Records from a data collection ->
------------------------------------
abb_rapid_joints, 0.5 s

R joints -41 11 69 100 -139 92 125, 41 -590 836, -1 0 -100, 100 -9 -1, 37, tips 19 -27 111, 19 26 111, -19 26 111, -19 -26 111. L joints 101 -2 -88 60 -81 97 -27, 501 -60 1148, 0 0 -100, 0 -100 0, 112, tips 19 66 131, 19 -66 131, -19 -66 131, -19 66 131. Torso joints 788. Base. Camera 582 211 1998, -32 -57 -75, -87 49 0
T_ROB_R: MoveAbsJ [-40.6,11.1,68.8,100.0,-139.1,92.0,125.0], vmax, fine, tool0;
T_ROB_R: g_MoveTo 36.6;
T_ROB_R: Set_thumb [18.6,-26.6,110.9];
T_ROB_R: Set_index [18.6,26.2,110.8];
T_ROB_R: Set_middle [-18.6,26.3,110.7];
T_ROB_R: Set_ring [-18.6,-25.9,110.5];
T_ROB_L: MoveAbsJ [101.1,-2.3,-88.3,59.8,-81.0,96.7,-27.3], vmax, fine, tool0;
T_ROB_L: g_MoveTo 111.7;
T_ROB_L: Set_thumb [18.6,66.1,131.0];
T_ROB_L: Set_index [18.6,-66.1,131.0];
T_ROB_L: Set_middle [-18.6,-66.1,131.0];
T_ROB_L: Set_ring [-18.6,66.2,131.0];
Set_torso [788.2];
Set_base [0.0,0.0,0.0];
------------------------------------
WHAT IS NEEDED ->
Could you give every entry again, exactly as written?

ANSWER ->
abb_rapid_joints, 0.5 s

R joints -41 11 69 100 -139 92 125, 41 -590 836, -1 0 -100, 100 -9 -1, 37, tips 19 -27 111, 19 26 111, -19 26 111, -19 -26 111. L joints 101 -2 -88 60 -81 97 -27, 501 -60 1148, 0 0 -100, 0 -100 0, 112, tips 19 66 131, 19 -66 131, -19 -66 131, -19 66 131. Torso joints 788. Base. Camera 582 211 1998, -32 -57 -75, -87 49 0
T_ROB_R: MoveAbsJ [-40.6,11.1,68.8,100.0,-139.1,92.0,125.0], vmax, fine, tool0;
T_ROB_R: g_MoveTo 36.6;
T_ROB_R: Set_thumb [18.6,-26.6,110.9];
T_ROB_R: Set_index [18.6,26.2,110.8];
T_ROB_R: Set_middle [-18.6,26.3,110.7];
T_ROB_R: Set_ring [-18.6,-25.9,110.5];
T_ROB_L: MoveAbsJ [101.1,-2.3,-88.3,59.8,-81.0,96.7,-27.3], vmax, fine, tool0;
T_ROB_L: g_MoveTo 111.7;
T_ROB_L: Set_thumb [18.6,66.1,131.0];
T_ROB_L: Set_index [18.6,-66.1,131.0];
T_ROB_L: Set_middle [-18.6,-66.1,131.0];
T_ROB_L: Set_ring [-18.6,66.2,131.0];
Set_torso [788.2];
Set_base [0.0,0.0,0.0];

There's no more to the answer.